BUG: perf script python SIGSEGV

From: Huttunen, Janne (Nokia - FI/Espoo)
Date: Wed Feb 05 2020 - 06:18:40 EST



It appears that the perf command crashes when processing
recording with a Python script and the first recorded event
in happens to be "context_tracking:user_enter" or
"context_tracking:user_exit".


$ perf script -g Python
generated Python script: perf-script.py
$ perf script -s perf-script.py -i perf.data
in trace_begin
No kallsyms or vmlinux with build-id 0cd1e61e3703521ee4de14a1f13aac17b762fe57 was found
Segmentation fault (core dumped)


#0 0x00007ffff58f46fa in strlen () from /lib64/libc.so.6
No symbol table info available.
#1 0x00007ffff5535360 in PyString_FromString ()
from /lib64/libpython2.7.so.1.0
No symbol table info available.
#2 0x000000000059d52f in define_value (
field_type=field_type@entry=TEP_PRINT_FLAGS,
ev_name=ev_name@entry=0xd73320 <handler_name> "context_tracking__user_enter", field_name=0x0, field_value=field_value@entry=0x6ed556 "0",
field_str=0xd88ac0 "") at util/scripting-engines/trace-event-python.c:221
handler_name = <optimized out>
t = 0x7ffff7e849f0
value = 0
n = 1
#3 0x000000000059e5bd in define_event_symbols (event=event@entry=0xd7f890,
ev_name=ev_name@entry=0xd73320 <handler_name> "context_tracking__user_enter", args=<optimized out>) at util/scripting-engines/trace-event-python.c:282
No locals.
#4 0x000000000059f741 in python_process_tracepoint (al=0x7fffffffba20,
evsel=0xd88230, sample=0x7fffffffbce0)
at util/scripting-engines/trace-event-python.c:821
comm = 0x1040440 ":3682671"
handler_name = "context_tracking__user_enter", '\000' <repeats 227 times>
event = 0xd7f890
handler = <optimized out>
field = <optimized out>
ns = <optimized out>
n = 0
context = <optimized out>
obj = 0x0
callchain = <optimized out>
dict = 0x0
s = <optimized out>
pid = 3682671
data = 0x7fffed1442dc
default_handler_name = 0x6f5332 "trace_unhandled"
t = 0x4c6b8b <machine__resolve+395>
all_entries_dict = 0x0
cpu = 16
nsecs = 589187356866468
#5 python_process_event (event=<optimized out>, sample=0x7fffffffbce0,
evsel=0xd88230, al=0x7fffffffba20)
at util/scripting-engines/trace-event-python.c:1321
tables = 0xd73520 <tables_global>


The crash seems to happen because those events define the print
format like this:

print fmt: "%s", ""

As far as I can see, this generates only a single TEP_PRINT_ATOM
arg.
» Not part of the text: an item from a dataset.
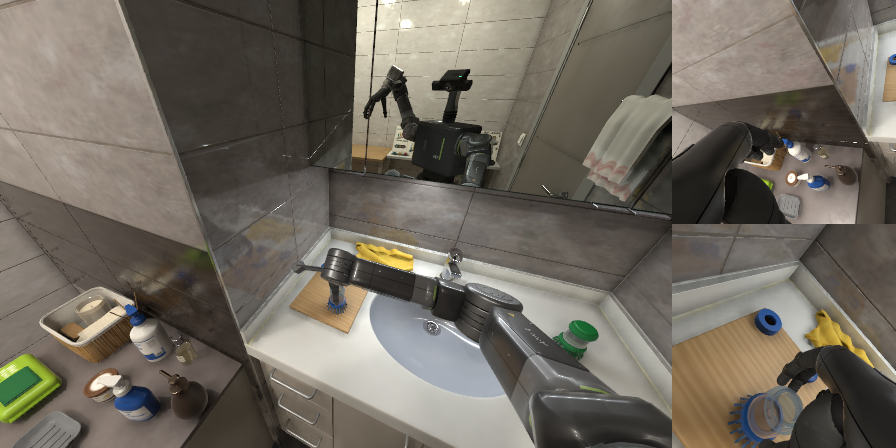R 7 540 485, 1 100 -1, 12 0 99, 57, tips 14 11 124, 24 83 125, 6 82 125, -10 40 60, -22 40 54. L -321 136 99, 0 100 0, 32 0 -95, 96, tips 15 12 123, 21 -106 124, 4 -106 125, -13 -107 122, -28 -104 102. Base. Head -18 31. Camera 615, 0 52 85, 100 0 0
When processing the event, define_value() tries to convert
cur_field_name to a python string. Since it hasn't seen any
TEP_PRINT_FIELD args, the cur_field_name is still NULL which
triggers the SIGSEGV.

A trivial workaround for the crash would be something like this:

diff --git a/tools/perf/util/scripting-engines/trace-event-python.c b/tools/perf/util/scripting-engines/trace-event-python.c
index 80ca5d0..8fd03d5 100644
--- a/tools/perf/util/scripting-engines/trace-event-python.c
+++ b/tools/perf/util/scripting-engines/trace-event-python.c
@@ -208,6 +208,9 @@ static void define_value(enum tep_print_arg_type field_type,
unsigned long long value;
unsigned n = 0;

+ if (field_name == NULL)
+ return;
+
if (field_type == TEP_PRINT_SYMBOL)
handler_name = "define_symbolic_value";


On the other hand, while perf doesn't crash anymore with that
patch, in a more complex case it would likely still do
something that would not make much sense. As far as I can see,
some old value could easily be left in the file scoped
cur_field_name variable. A more correct fix would require
a bit better understanding of the intended semantics, like
e.g. what exactly is the apparently quite unused
'zero_flag_atom' variable in there supposed to achieve?